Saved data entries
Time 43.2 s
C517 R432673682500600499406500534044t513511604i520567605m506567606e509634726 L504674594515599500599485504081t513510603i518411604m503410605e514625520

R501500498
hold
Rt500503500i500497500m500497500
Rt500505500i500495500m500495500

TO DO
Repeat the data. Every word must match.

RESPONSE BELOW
Time 43.2 s
C517 R432673682500600499406500534044t513511604i520567605m506567606e509634726 L504674594515599500599485504081t513510603i518411604m503410605e514625520

R501500498
hold
Rt500503500i500497500m500497500
Rt500505500i500495500m500495500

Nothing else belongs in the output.